Friday, March 29, 2013

"Nothing Daunted" by Dorothy Wickenden

The full title of this book is Nothing Daunted:  The Unexpected Education of Two Society Girls in the West.  It's the story of how two young women from Connecticut (one of them the author's grandmother) went to Colorado in 1916 to teach school for a year.  In telling their story, the author also includes a bit of a history of that part of Colorado, the life stories of several of the people they meet there, and what happens to the two girls during the rest of their lives. 

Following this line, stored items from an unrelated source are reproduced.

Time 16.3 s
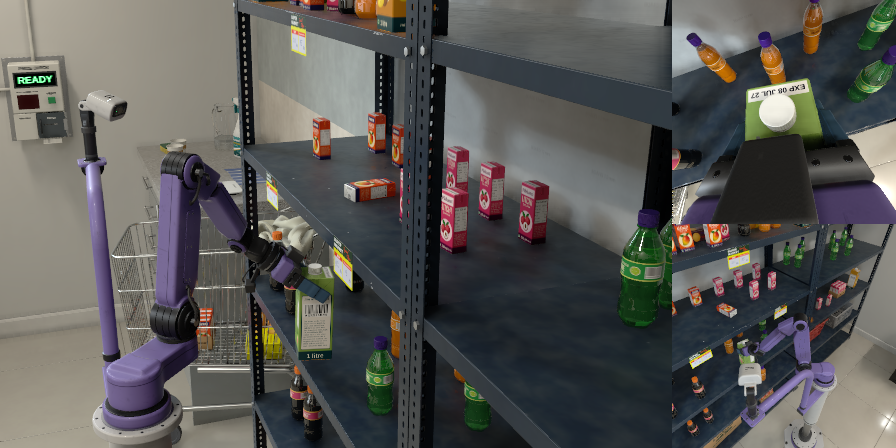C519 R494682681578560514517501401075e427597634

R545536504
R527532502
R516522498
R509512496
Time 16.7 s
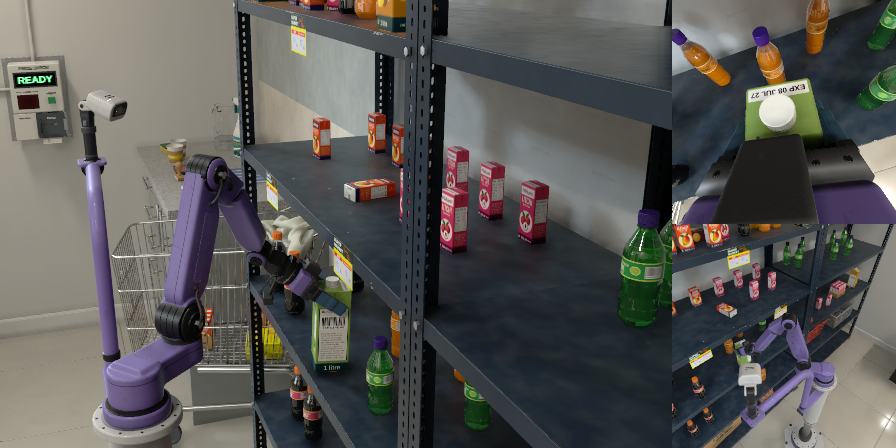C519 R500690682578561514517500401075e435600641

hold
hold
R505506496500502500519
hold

Dorothy Woodruff and Rosamond Underwood both came from wealthy families, graduated from college, spent a year together in Europe, and did not want to marry right away and raise families.  They wanted to make a difference, to be helpful and useful to other people outside their own circles.  So they answered a request for teachers at a new school in a rural Colorado community.  Despite having no teaching experience or training, off they went, embarking on an adventure that would gain one of them a husband and both of them a new outlook on life.  They taught those children about the world, about reading and writing and arithmetic.  But those hardy families still living the pioneer life while the rest of the world was tumbling toward World War I -- they taught Dorothy and Rosamond what strength of character and will really meant.

I love history, and I love reading about pioneers and cowboys, so this book fitted my interests very nicely.  I also really liked the contrast between these women's ideas on things like marriage and the way people view them today.  For instance, when one of them received a marriage proposal, she realized "I really was very much in love with him and he was the man I wanted to spend the rest of my life with" (pg 140).  Do you see that?  She wasn't swayed only by emotion and sentiment -- she was also ready to make a lifelong commitment to this man, and had turned down other suitors previously because she could not see herself spending her whole life with them.  I was particularly struck by how both of these women insisted on marrying not merely for love, but for the rest of their lives.  If only more people were like that today!

If this was a movie, I would rate it:  G.  Nothing objectionable whatsoever!

You might enjoy this if you like these:  the Little House books by Laura Ingalls Wilder or Christy by Catherine Marshall.